Подойдя к гостинице, капитан, сделав вид, что он вновь заговорил с Платоном, обернулся и незаметно посмотрел в конец улицы. Не увидев на ней ничего подозрительного, капитан коротко кивнул Платону, и они вошли в двери. И уже спустя какое-то время после их ухода в конце улицы появился странный одноглазый матрос, который принялся изучать фасад отеля от одного крайнего окна до другого.
Только капитан этого уже не видел, потому что он с Платоном вошёл в комнату, где возле лежащего без сознания мистера Трелони сидел доктор Легг.
Платон тут же подошёл к сквайру, лежащему на боку, перевернул его на спину, нашёл свой амулет, сбившийся у сквайра на груди на сторону, и, поправив бечёвку, положил амулет сквайру на грудь ровно.
– Доктор, вы опять сбили амулет, – тихо сказал Платон.
– Но ты же знаешь, что лучшим положением для человека, потерявшего сознание, является так называемое стабилизированное, фиксированное положение на боку! – воскликнул доктор. – Когда голова, плечи и туловище не смещаются относительно друг друга.

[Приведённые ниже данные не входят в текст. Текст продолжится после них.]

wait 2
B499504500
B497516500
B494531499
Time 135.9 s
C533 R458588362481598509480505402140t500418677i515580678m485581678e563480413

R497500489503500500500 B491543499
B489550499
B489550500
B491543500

– Да, доктор, это я знаю, – ответил Платон. – Но, если вы помните, колдун мандинка клал мой амулет именно на грудь… Амулет так работает.
– Да не знаем мы, как он работает! – вскричал доктор Легг с сердцем. – Может он вообще никак не работает!.. Или действует только на тебя!
Платон промолчал. В комнате ощутимо повисла напряжённая тишина.
– Как он, доктор? – спросил капитан, подходя к кровати сквайра.
– Так же, – ответил доктор Легг удручённо.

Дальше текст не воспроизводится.